/Feature-selection-and-readmission-prediction

Impact of pre-processing and post-processing techniques for feature selection on prediction of heart failure patients’ readmission from EHRs.

Primary LanguageJupyter Notebook

Feature-selection-and-readmission-prediction

Given the high rate of hospital readmissions among heart failure patients, proper risk assessment is essential for clinical decision-making and patient management. This research aims to evaluate the effectiveness of various pre-processing and post-processing methods for feature selection in predicting heart failure patient re-admission over a six-month period. Utilizing data from the PhysioNet database, this study addresses the critical need for feature selection techniques to improve the performance of machine learning models in the context of heart failure patient care.

Dataset

Data Source for Study:

-Database: Patient-specific, freely accessible database

-Origin: PhysioNet data portal (https://physionet.org/content/heart-failure-zigong/1.3/)

-Accessed: 21 June 2023

-References: Goldberger et al. 2000

-Patients: 2008 heart failure patients

-Fields: 167 features

-Hospital: Fourth People’s Hospital of Zigong City, Sichuan, China

-Time Frame: December 2016 to June 2019

-Dataset Authors: Zhang et al. 2020; Zhang et al. 2021

This study has presented three pre-processing feature selection techniques (correlation analysis, mutual information gain and variance thresholding), and then 3 post-processing feature selection techniques (recursive feature elimination, borutaShap, borutaShap for XGBoosting algorithm). We also employed four machine learning algorithms (decision tree, random forest, gradient boosting, and multilayer perceptron) to predict heart failure patient re-admission over a six-month period.

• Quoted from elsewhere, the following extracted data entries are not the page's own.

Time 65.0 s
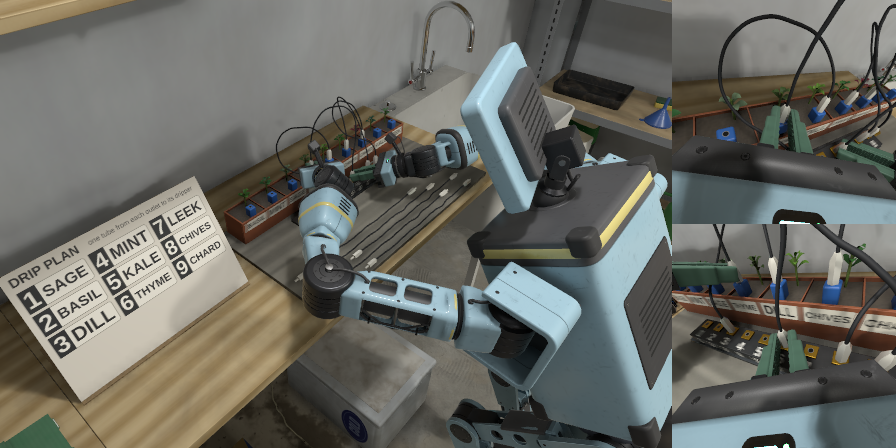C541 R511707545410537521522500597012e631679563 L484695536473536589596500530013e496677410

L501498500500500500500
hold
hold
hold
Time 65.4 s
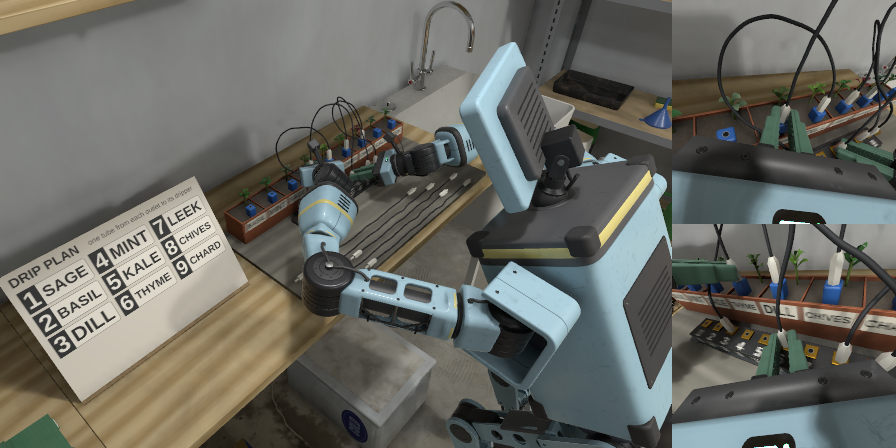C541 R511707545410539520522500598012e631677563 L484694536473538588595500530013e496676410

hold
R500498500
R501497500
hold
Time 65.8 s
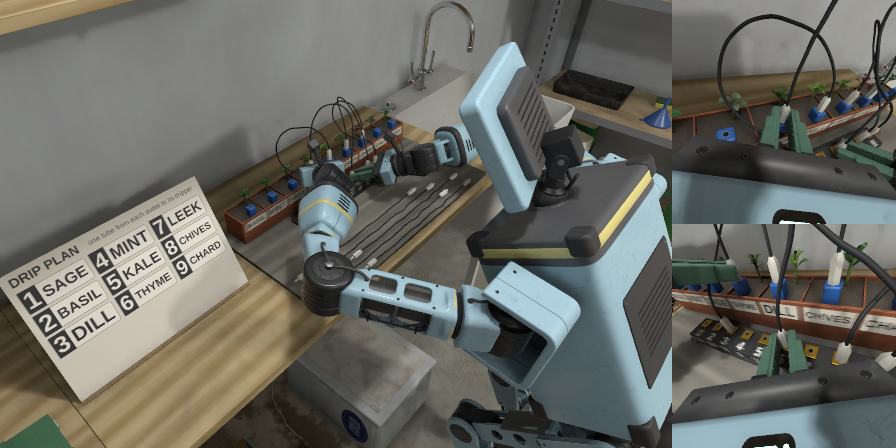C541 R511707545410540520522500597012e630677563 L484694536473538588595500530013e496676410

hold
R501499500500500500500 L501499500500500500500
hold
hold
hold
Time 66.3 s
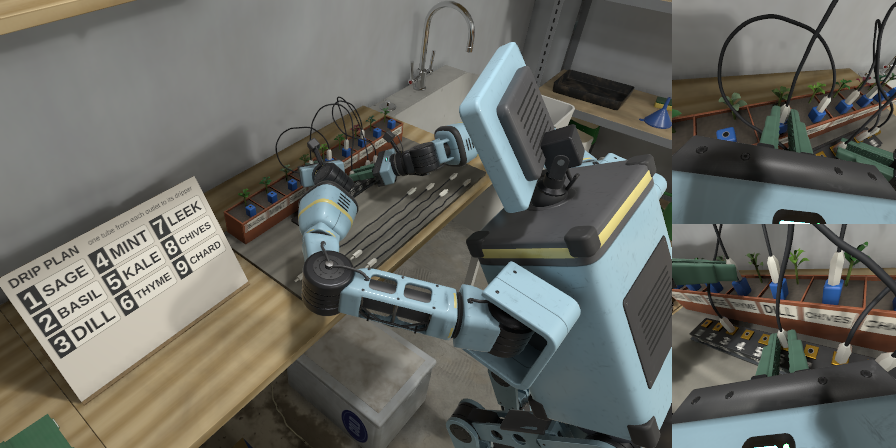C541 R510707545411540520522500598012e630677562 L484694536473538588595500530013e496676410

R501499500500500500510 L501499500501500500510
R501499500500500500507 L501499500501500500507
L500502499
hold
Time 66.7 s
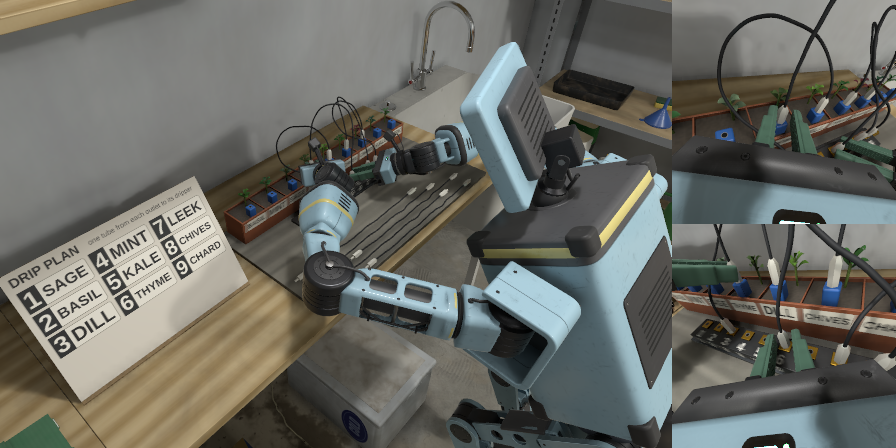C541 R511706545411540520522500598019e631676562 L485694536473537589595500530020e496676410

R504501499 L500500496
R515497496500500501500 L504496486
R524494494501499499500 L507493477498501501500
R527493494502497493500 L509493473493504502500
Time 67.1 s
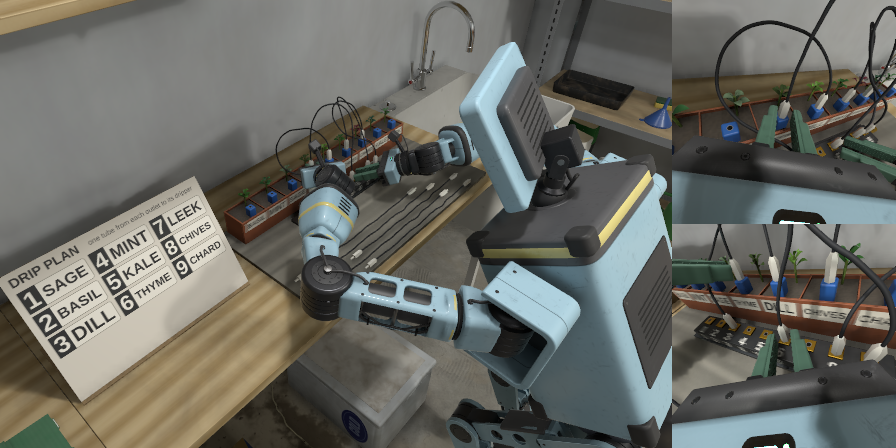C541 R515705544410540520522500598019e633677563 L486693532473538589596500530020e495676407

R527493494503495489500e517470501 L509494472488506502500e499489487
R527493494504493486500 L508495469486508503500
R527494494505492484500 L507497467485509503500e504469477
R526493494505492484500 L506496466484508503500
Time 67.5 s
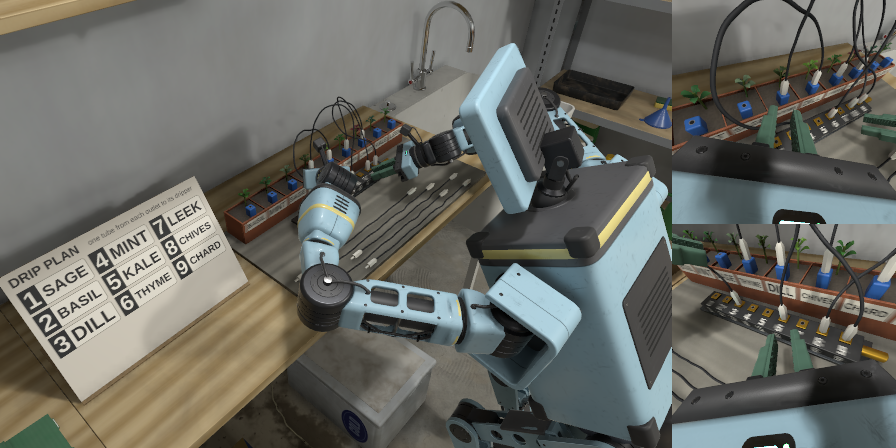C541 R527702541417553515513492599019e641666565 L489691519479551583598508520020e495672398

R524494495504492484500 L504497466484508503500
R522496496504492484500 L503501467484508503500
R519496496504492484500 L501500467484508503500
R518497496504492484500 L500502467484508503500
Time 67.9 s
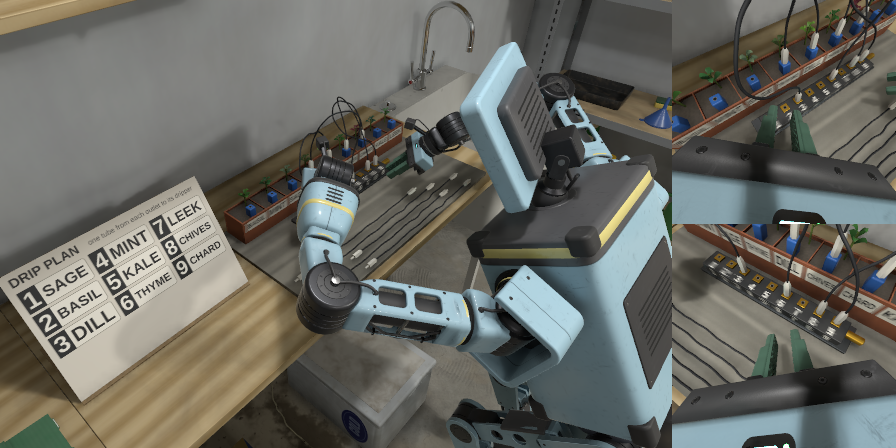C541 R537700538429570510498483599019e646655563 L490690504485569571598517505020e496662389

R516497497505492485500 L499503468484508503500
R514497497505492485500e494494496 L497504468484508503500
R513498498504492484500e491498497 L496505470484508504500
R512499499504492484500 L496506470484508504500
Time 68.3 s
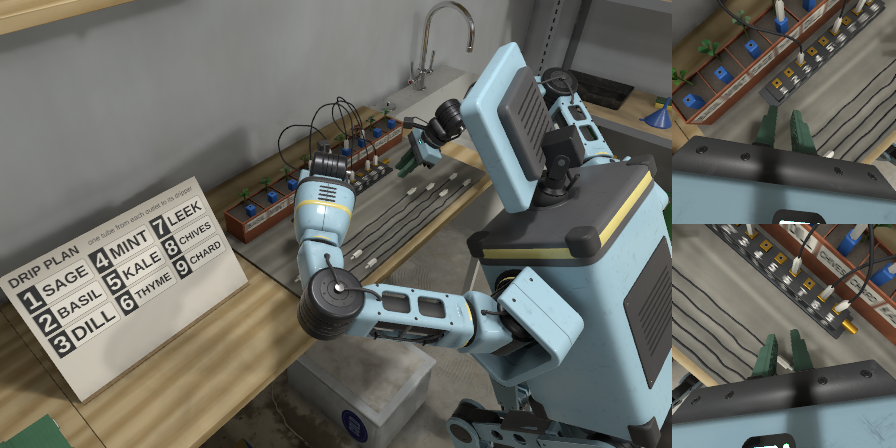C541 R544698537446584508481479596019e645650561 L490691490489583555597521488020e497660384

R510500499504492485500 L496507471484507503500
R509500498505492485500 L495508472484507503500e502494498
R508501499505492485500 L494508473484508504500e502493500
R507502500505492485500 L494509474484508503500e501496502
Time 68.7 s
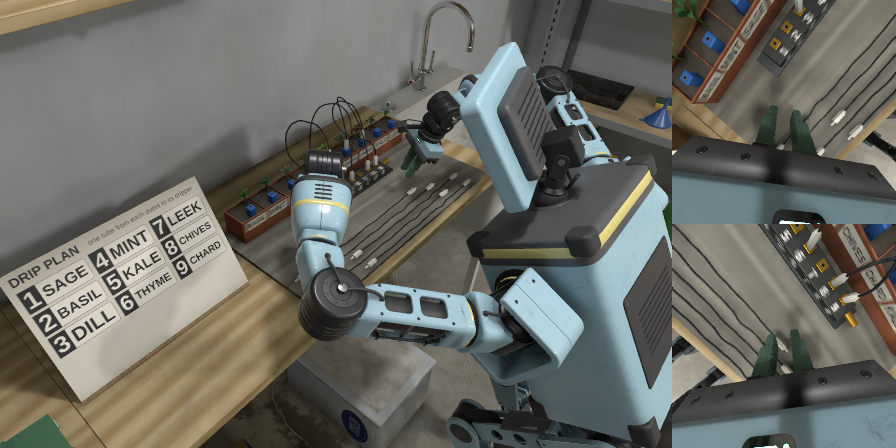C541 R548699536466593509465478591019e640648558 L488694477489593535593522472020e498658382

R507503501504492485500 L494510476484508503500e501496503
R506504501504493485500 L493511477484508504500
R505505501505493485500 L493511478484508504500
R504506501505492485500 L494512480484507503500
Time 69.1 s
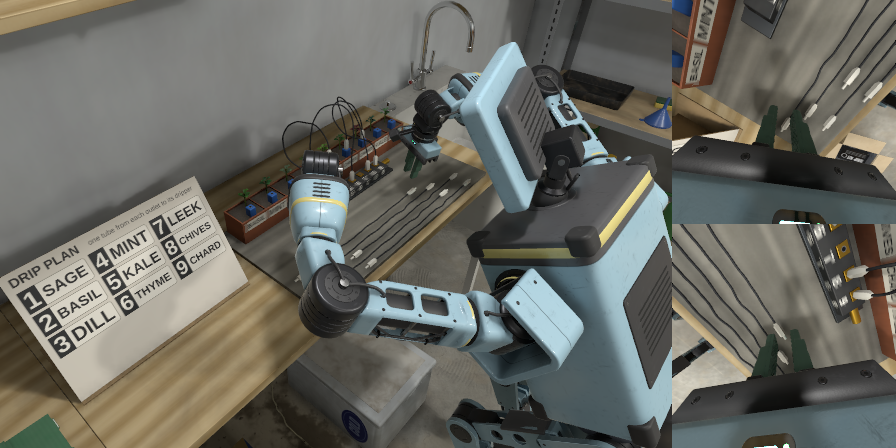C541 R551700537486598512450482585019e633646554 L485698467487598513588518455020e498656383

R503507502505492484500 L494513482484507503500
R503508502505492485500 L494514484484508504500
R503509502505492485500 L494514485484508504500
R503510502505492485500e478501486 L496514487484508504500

Results showed that MLP in combination with the variance thresholding achieved an accuracy and F1-score of 62.2% and 0.481 respectively. Gradient boosting in combination with information gain achieved an accuracy and F1-score of 64.4% and 0.476 respectively. DT in combination with correlation analysis achieved an accuracy and F1-score of 57.7% and 0.479 respectively. Random forest in combination with information gain achieved an accuracy and F1-score of 63.1% and 0.366 respectively. XGBoost in combination with borutaSHAP achieved an accuracy and F1-score of 60% and 0.469 respectively.

References

Goldberger, A., Amaral, L., Glass, L., Hausdorff, J., Ivanov, P. C., Mark, R., ... & Stanley, H. E. (2000). PhysioBank, PhysioToolkit, and PhysioNet: Components of a new research resource for complex physiologic signals. Circulation [Online]. 101 (23), pp. e215–e220.

Zhang, Z., Cao, L., Zhao, Y., Xu, Z., Chen, R., Lv, L., & Xu, P. (2022). Hospitalized patients with heart failure: integrating electronic healthcare records and external outcome data (version 1.3). PhysioNet. https://doi.org/10.13026/5m60-vs44.

Zhang Z, Cao L, Chen R, Zhao Y, Lv L, Xu Z, Xu P. Electronic healthcare records and external outcome data for hospitalized patients with heart failure. Sci Data. 2021 Feb 5;8(1):46. doi: 10.1038/s41597-021-00835-9. PMID: 33547290; PMCID: PMC7865067.